骆承东还隐瞒了当时他做出这个决定的场景。看到所有资料还没有让他彻底垮掉,最后是爷爷的医生打来电话,告知爷爷再次病危。
而爷爷之前中风也是因为骆承东执着于要一个关于父母去世的真相。当晚爷爷被气到晕过去,从此没再醒来。
这就像爷爷的提示一样,爷爷是他唯一的亲人。爷爷被抢救过来,婚礼也过了时间。
林落婵理了半天思绪,才窥见了当年的事情,“你应该早点告诉我的。”
“我当时将你伤得非常深,如果再告诉你,你父亲的所作所为,你会撑不下去。”
林落婵理清所有信息后,问,“我母亲是被我父亲和大家一起塑造成了一个破坏人家庭的小三形象,其实她不是小三。是这样吧?”
这是林落婵心中关于原生家庭的最后一点希冀。
这是骆承东最后悔的一点,当初他就是因为这点做出了离婚的决定。林落婵离开很久后他才从父亲留在老宅的一本日记里找到了当年的事情经过。
“嗯,你母亲不是第三者。这点我向你和你母亲道歉。”
她一直不明白母亲为什么会抑郁。明明在她面前一直都是温婉地笑着,很少看见她不开心。殊不知母亲把所有的笑容给了她。这笑容背后所有的不开心和痛苦都被掩盖。
现在才知道母亲最终因为抑郁症去世的原因实在是太多了,被这么多的不堪与自己初恋爱人去世彻底压垮,最终选择丢下她,离开这人世间是怎样的绝望?
良久后,她说,“骆承东,就算我知道全部事情,我也不能原谅你。我做不到。”
一个女人这辈子幸不幸福很大部分取决于她从一个男人身边到另一个男人这个过程。
一个是父亲,一个是丈夫。
骆承东低下头,“我知道,我不祈求你的原谅。”
一时间,两人都没说话。
沉默很久后,她开口,“你走吧。”
他没动。
她再次催促。
他还是没起身,只说,“落落,等你好了之后我就走。”
林落婵一下坐起来,拿起枕头用力砸过去,“你走,你现在就给我走。你们都太坏了,凭什么为我做决定?凭什么?”
说完开始大哭,整个病房充斥着很惨痛的哭声。
骆承东起身,弯腰把林落婵抱在怀里,尽量不碰到她的脸。手一遍遍抚着她的后背。
林落婵拼命挣扎哭吼,他就是不松手。最后她哭到上气不接下气。
为什么她会出生在这样扭曲的家庭?为什么有这样冷血残忍的父亲?为什么她母亲这么好的人最后落得这样一个下场,连去世都背负着这样难听的骂名?为什么连她之前喜欢了这么多年的骆承东也以这样的方式对待她?

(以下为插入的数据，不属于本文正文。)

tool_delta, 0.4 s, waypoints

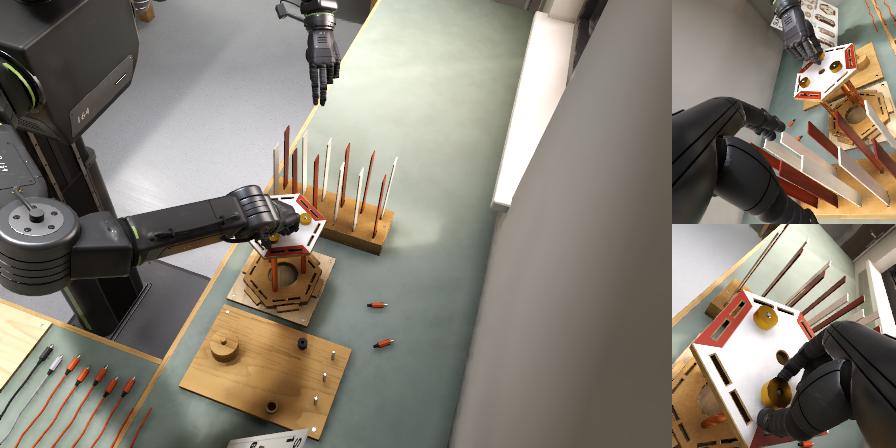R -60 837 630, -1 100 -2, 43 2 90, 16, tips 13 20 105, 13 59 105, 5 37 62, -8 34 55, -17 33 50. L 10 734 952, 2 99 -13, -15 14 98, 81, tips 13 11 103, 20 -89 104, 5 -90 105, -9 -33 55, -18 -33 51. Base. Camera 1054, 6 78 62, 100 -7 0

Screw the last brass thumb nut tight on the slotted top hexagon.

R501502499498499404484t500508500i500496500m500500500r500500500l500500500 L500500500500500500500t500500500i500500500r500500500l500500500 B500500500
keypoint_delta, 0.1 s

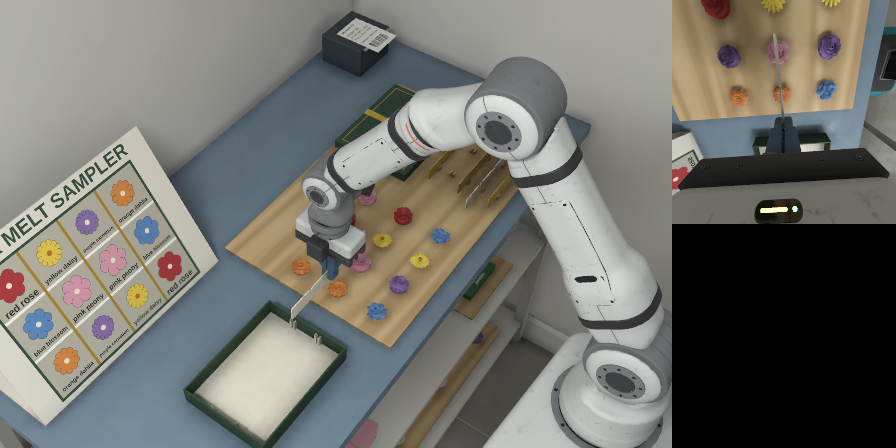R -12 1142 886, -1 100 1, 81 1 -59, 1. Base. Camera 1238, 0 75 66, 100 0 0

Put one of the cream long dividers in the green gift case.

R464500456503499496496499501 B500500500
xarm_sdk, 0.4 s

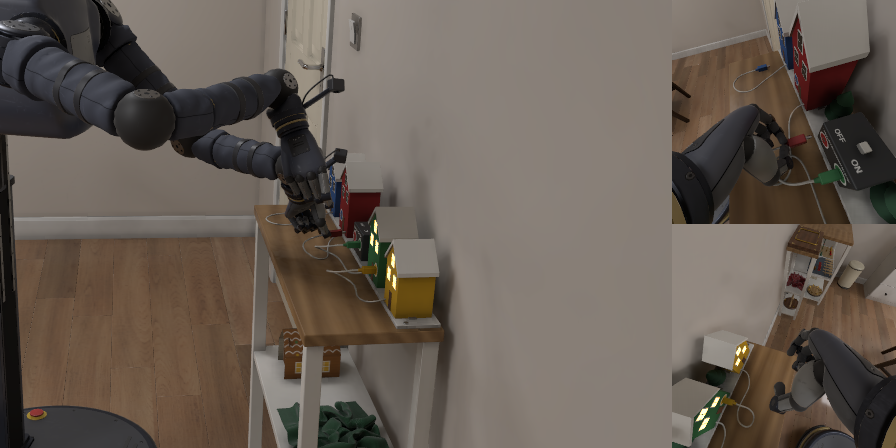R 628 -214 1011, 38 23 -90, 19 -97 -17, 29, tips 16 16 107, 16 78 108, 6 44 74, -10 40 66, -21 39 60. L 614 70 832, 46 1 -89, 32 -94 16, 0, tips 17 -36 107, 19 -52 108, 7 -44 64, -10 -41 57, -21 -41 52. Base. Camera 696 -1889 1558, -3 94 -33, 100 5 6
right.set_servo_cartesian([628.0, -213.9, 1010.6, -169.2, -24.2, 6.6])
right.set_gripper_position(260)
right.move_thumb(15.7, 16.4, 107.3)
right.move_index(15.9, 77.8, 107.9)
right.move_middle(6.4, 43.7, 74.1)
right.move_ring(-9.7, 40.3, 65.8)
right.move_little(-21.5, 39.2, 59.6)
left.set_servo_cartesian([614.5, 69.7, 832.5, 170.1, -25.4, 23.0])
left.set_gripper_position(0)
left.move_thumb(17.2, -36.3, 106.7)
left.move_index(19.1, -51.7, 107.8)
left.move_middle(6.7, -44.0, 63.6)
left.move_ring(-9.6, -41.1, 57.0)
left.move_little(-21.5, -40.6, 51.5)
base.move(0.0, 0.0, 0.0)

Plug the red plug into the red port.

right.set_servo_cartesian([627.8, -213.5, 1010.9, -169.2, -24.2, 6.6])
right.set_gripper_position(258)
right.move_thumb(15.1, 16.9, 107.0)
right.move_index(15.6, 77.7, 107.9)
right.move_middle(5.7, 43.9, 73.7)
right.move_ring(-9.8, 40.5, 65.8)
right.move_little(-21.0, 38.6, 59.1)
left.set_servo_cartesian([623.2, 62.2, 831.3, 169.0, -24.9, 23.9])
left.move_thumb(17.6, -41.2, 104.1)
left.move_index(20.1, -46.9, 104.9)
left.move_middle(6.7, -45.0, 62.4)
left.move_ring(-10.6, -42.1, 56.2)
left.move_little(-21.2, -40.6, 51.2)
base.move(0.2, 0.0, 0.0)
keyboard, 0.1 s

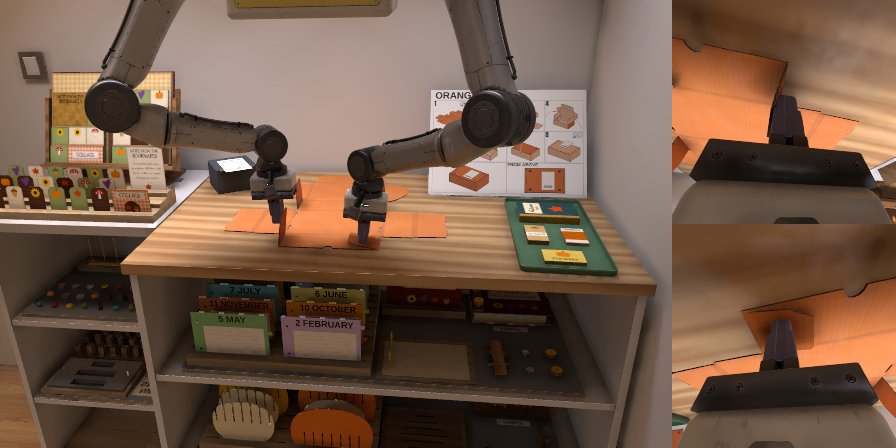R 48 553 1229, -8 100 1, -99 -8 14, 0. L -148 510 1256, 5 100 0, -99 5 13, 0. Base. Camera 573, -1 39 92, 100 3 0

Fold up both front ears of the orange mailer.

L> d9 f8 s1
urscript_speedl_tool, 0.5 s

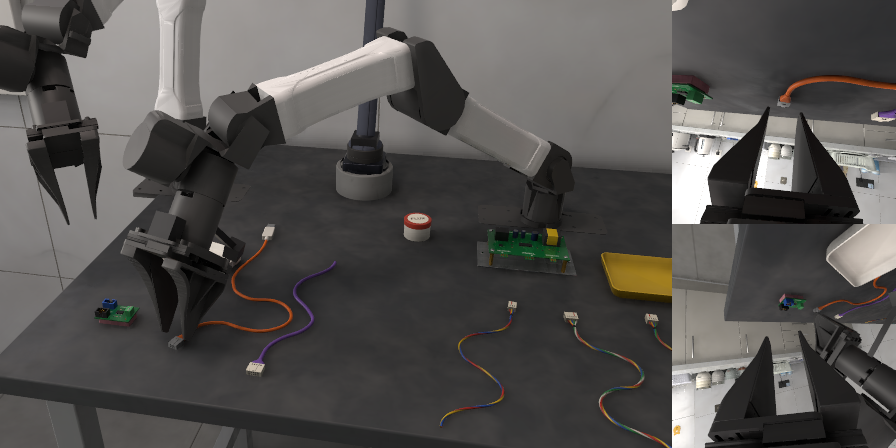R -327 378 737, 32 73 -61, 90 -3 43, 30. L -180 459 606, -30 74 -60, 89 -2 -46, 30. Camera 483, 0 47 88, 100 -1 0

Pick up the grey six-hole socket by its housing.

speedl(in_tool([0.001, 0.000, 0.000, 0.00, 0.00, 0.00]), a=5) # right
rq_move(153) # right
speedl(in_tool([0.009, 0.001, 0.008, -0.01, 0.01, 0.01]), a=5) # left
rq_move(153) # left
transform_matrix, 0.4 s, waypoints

好多事情一起砸来,她确实灰心丧气。整个认知都被颠覆。整个世界崩塌,碎成千百块。
痛哭了很久很久,一直到天微亮,哭得浑身缺氧酸软。哭到都忘记脸上的伤了。
到后面她不停捶骆承东。他抱着她,任由她发泄。她太需要宣泄情绪了。
更讽刺的是她放弃学业与理想想挽救的林氏集团是以这种手段发展起来的。人生所有狗血的事全泼向了她。
天亮后,她放弃挣扎,软趴趴地任由骆承东抱着,恢复安静,陷入沉默,只是眼泪像坏了的水龙头还在不停地流。
骆承东轻声说,“落落,吃点东西吧?”
林落婵用力推开骆承东,眼神涣散,头发乱糟糟,从没有的狼狈,“我想一个人待着,安静一会。”
相比大哭大闹,骆承东更担心这种状态的林落婵。
他扶住她的肩膀,“我不说话,保证不打扰你。你可以把我当空气。”
他不能放她一个人待着。
她红着眼,抬头,望着他,“骆承东,求求你。”
语气里的哀切让骆承东心如刀绞,思肘了一会,“好,我出去,你先躺下。你最近要静养。”
她躺下,骆承东给她盖好被子,调好空调的温度,“落落,有事叫我。想打想骂,我都在。你不要伤害自己。”
林落婵闭着眼,没有回应。
骆承东站在床边又看了会,转身,出去了。
不过他没走远,就在走廊站着,时刻注意里面的动静。同时嘱咐医生每隔半小时进去一趟。
另外打电话给了权威的美容科医生,让他们快速过来。
他想做一些事来分散林落婵的注意力,怕刚才这些信息让她彻底垮了。
病房里安安静静的,林落婵肿着眼,看天花板,觉得人生好没意思。她努力想维护的林氏集团却是这么不堪壮大起来的。
一下子找不到努力的方向了。
过了几个小时,美容科医生从北京赶过来,骆承东带医生进入病房,发现病床上没人。心一下停止了跳动,整个人跟疯了一样,大声喊,“落落。”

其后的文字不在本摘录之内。